Defining a Custom Gate via Pulse Calibration

The most powerful Pulse feature for circuit-level users is pulse calibration: replacing the default gate implementation with your own pulse schedule. This is done by attaching a Schedule to a gate as a calibration:

# Requires: qiskit_ibm_runtime
from qiskit import QuantumCircuit
from qiskit.circuit import Gate
import qiskit.pulse as pulse
from qiskit.pulse.library import Drag
from qiskit.pulse import DriveChannel

# Define a custom gate object
custom_rz = Gate("my_rz", 1, [])  # name, num_qubits, params

# Build the circuit
qc = QuantumCircuit(1, 1)
qc.append(custom_rz, [0])
qc.measure(0, 0)

# Attach a pulse calibration to the gate
with pulse.build() as rz_sched:
    # Virtual Z rotation: just shift the phase, no physical pulse needed
    pulse.shift_phase(3.14159 / 2, DriveChannel(0))

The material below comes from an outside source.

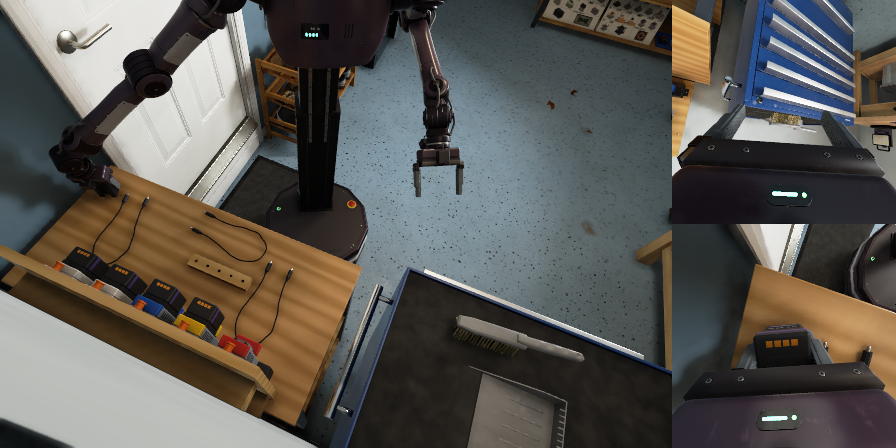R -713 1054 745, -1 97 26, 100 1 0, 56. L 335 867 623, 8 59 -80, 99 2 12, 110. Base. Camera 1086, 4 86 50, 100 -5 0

qc.add_calibration("my_rz", [0], rz_sched)

# When transpiled and submitted, the backend will use rz_sched
# instead of its default RZ implementation

Virtual Z rotations (phase shifts) are instantaneous in the rotating frame. IBM hardware implements all RZ gates this way by default, and understanding this is essential for pulse-level optimization.

For a custom single-qubit gate that has no virtual implementation, you provide a physical pulse:

# Requires: qiskit_ibm_runtime
from qiskit.circuit import Parameter
import numpy as np

# Parameterized custom gate
amp_param = Parameter("amp")
rx_gate = Gate("custom_rx", 1, [amp_param])

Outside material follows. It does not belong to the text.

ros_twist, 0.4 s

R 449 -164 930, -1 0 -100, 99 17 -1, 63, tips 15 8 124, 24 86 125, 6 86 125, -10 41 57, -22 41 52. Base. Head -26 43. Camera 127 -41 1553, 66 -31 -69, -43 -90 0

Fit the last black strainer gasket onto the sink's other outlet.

def rx_schedule(amp_value):
    with pulse.build() as sched:
        pulse.play(
            Drag(duration=160, amp=amp_value, sigma=40, beta=-0.5),
            DriveChannel(0)
        )
    return sched

qc = QuantumCircuit(1, 1)
qc.append(rx_gate.assign_parameters({amp_param: 0.15}), [0])
qc.measure(0, 0)
qc.add_calibration("custom_rx", [0], rx_schedule(0.15))

Measuring T1 with a Custom Pulse Sequence

T1 (energy relaxation time) measures how long an excited qubit takes to relax back to $|0\rangle$. The experiment: apply an X pulse to prepare $|1\rangle$, wait a variable delay, then measure. The decay of the excited state probability gives T1.

# Requires: qiskit_ibm_runtime
from qiskit import QuantumCircuit
from qiskit_aer import AerSimulator
from qiskit_aer.noise import NoiseModel, thermal_relaxation_error
import numpy as np
import qiskit.pulse as pulse
from qiskit.pulse.library import Drag
from qiskit.pulse import DriveChannel

# Simulate on a fake backend with T1 = 100 microseconds
noise_model = NoiseModel()
t1_us = 100  # microseconds
t2_us = 80
error = thermal_relaxation_error(t1=t1_us * 1e3, t2=t2_us * 1e3, time=1)  # time in ns
noise_model.add_quantum_error(error, ["id"], [0])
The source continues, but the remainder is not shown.